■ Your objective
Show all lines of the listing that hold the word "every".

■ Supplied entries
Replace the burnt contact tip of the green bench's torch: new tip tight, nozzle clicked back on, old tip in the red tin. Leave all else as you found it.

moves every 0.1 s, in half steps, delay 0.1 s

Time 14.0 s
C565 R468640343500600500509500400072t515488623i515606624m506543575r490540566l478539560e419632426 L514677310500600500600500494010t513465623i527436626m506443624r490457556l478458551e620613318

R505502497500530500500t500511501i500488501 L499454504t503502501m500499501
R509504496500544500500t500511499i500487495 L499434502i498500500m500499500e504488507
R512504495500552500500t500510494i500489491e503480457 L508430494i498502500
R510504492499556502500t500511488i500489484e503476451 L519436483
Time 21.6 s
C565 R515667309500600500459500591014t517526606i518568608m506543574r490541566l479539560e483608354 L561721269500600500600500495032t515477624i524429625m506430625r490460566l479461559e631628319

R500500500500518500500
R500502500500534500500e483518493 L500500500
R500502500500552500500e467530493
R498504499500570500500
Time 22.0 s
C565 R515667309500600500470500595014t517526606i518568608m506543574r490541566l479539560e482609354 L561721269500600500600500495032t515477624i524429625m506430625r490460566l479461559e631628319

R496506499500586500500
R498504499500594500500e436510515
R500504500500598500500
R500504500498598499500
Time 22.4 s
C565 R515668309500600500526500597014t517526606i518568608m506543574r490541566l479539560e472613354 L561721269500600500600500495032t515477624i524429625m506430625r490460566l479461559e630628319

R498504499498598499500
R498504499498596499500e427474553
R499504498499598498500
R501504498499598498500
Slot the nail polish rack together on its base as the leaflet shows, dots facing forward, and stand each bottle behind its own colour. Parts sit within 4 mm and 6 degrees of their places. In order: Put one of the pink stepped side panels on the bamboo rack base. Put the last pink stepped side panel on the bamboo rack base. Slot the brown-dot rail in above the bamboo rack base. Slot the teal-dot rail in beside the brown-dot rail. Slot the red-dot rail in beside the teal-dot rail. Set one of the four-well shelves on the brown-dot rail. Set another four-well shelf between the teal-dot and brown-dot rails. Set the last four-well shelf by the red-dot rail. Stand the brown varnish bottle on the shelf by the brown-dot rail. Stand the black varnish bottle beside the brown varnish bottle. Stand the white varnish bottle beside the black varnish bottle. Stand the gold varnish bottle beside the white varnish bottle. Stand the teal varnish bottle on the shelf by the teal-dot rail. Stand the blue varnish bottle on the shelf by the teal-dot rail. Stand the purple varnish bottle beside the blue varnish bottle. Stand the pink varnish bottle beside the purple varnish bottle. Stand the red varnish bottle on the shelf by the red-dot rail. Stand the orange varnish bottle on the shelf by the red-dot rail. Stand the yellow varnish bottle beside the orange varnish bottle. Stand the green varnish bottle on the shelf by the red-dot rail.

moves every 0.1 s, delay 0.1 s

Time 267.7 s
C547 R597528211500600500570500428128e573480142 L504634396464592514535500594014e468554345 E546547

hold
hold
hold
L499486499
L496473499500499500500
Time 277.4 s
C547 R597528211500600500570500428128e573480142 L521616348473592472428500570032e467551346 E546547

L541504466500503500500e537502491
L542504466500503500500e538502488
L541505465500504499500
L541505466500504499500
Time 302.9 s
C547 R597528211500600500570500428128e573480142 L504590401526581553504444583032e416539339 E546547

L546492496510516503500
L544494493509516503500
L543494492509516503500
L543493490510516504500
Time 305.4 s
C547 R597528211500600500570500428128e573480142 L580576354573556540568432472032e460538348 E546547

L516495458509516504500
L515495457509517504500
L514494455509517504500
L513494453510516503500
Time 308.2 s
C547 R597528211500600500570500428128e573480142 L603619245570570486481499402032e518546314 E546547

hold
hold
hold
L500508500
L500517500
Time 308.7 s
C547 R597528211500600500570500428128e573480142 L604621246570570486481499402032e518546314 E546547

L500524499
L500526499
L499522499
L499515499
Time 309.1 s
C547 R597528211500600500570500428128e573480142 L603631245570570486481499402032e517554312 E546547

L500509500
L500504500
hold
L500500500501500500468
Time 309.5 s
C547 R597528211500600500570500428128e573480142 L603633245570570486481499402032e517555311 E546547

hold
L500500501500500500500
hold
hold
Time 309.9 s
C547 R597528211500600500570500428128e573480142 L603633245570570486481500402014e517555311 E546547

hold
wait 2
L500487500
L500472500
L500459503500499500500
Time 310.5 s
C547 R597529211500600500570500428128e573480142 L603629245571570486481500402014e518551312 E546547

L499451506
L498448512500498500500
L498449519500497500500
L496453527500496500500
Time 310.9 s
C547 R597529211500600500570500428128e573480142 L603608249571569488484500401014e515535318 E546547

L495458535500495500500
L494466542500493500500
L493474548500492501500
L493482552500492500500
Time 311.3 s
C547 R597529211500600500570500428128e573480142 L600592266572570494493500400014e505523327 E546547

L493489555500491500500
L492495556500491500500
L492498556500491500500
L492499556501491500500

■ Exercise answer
moves every 0.1 s, in half steps, delay 0.1 s
moves every 0.1 s, delay 0.1 s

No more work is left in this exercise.